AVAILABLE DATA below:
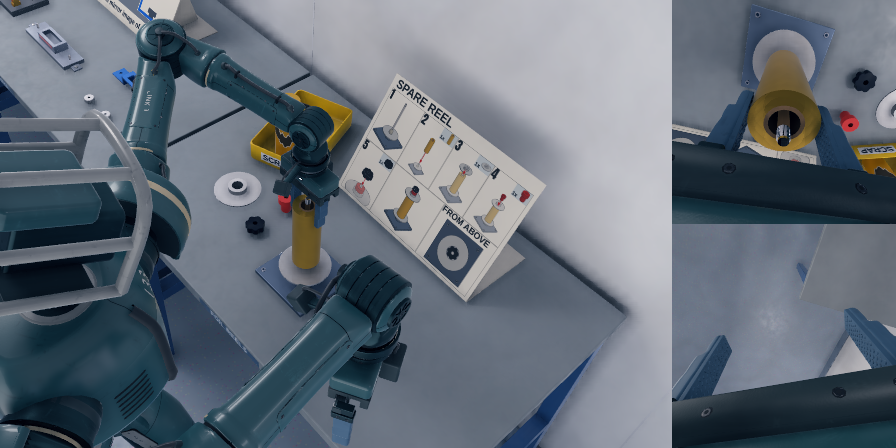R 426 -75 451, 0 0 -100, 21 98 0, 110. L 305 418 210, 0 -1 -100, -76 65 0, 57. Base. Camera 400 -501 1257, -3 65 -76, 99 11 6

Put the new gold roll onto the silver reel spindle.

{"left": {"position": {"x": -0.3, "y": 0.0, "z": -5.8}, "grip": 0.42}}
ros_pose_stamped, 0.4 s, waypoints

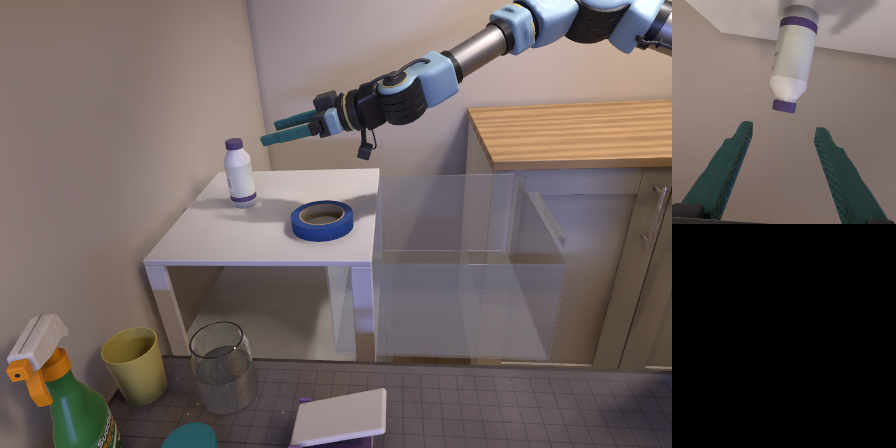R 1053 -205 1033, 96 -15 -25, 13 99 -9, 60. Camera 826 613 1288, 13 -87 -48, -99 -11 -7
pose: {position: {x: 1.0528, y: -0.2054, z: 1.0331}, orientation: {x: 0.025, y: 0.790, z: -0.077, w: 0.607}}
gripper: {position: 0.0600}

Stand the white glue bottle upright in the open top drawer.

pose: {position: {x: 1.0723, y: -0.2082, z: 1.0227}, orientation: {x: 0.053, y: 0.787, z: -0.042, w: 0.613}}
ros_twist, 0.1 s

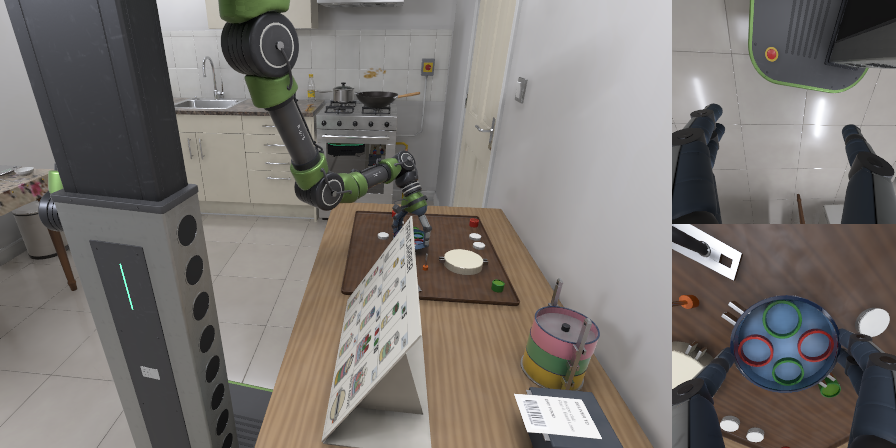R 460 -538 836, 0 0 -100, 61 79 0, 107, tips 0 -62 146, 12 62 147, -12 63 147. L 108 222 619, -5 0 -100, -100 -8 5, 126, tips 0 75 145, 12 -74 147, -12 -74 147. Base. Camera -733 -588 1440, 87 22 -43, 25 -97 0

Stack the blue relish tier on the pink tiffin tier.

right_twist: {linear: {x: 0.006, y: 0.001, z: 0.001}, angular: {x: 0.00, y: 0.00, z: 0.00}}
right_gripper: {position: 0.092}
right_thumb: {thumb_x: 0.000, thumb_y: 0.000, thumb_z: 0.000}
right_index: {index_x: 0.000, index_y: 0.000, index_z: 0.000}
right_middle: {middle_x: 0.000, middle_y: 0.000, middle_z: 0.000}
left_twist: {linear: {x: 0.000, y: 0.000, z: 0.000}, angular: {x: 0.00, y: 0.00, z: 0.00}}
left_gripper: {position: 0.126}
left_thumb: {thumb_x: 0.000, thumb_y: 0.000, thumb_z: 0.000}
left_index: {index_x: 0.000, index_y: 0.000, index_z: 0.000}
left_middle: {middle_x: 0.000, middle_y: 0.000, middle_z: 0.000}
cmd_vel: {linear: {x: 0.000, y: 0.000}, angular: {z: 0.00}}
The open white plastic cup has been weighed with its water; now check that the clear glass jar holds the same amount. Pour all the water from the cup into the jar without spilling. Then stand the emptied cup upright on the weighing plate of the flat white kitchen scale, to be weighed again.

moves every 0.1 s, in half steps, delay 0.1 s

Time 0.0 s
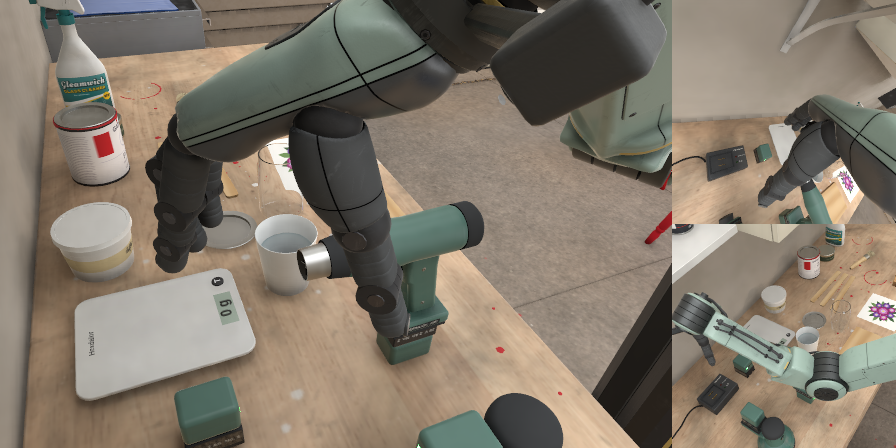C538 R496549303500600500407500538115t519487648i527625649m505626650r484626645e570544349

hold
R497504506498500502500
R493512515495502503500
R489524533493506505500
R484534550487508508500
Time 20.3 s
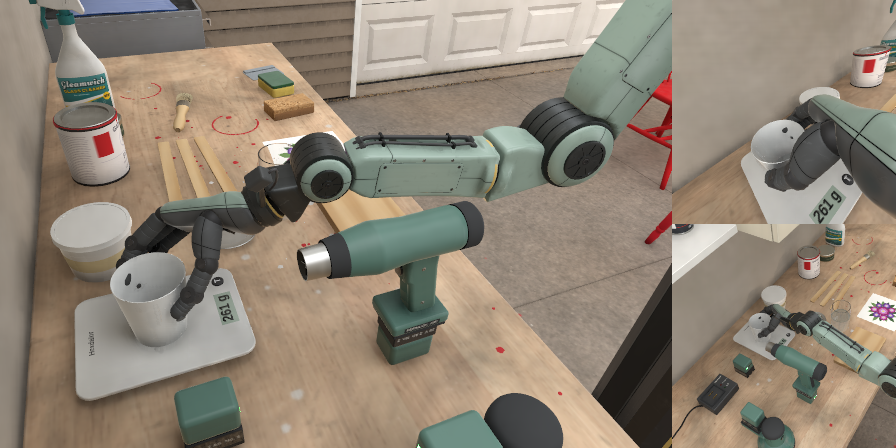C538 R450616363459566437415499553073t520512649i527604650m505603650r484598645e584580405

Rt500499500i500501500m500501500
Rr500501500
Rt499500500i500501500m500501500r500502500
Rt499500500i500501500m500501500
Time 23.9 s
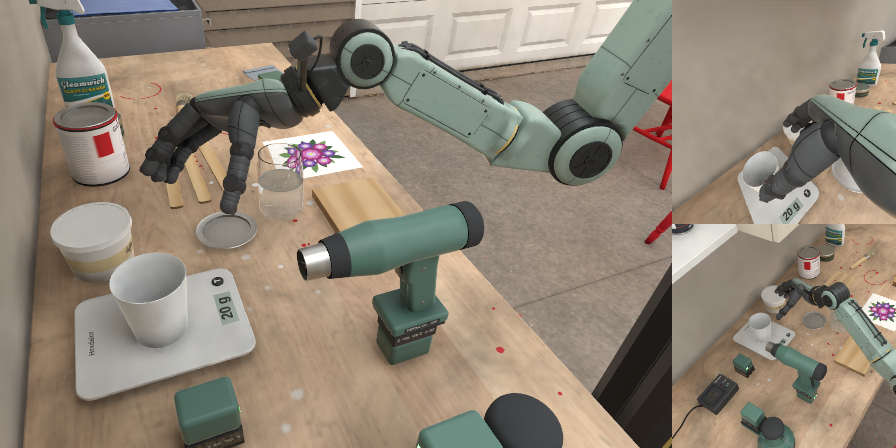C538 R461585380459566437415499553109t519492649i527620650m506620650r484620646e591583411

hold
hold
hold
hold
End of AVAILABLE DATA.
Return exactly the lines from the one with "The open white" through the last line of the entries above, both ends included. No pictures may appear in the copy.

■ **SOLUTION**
The open white plastic cup has been weighed with its water; now check that the clear glass jar holds the same amount. Pour all the water from the cup into the jar without spilling. Then stand the emptied cup upright on the weighing plate of the flat white kitchen scale, to be weighed again.

moves every 0.1 s, in half steps, delay 0.1 s

Time 0.0 s
C538 R496549303500600500407500538115t519487648i527625649m505626650r484626645e570544349

hold
R497504506498500502500
R493512515495502503500
R489524533493506505500
R484534550487508508500
Time 20.3 s
C538 R450616363459566437415499553073t520512649i527604650m505603650r484598645e584580405

Rt500499500i500501500m500501500
Rr500501500
Rt499500500i500501500m500501500r500502500
Rt499500500i500501500m500501500
Time 23.9 s
C538 R461585380459566437415499553109t519492649i527620650m506620650r484620646e591583411

hold
hold
hold
hold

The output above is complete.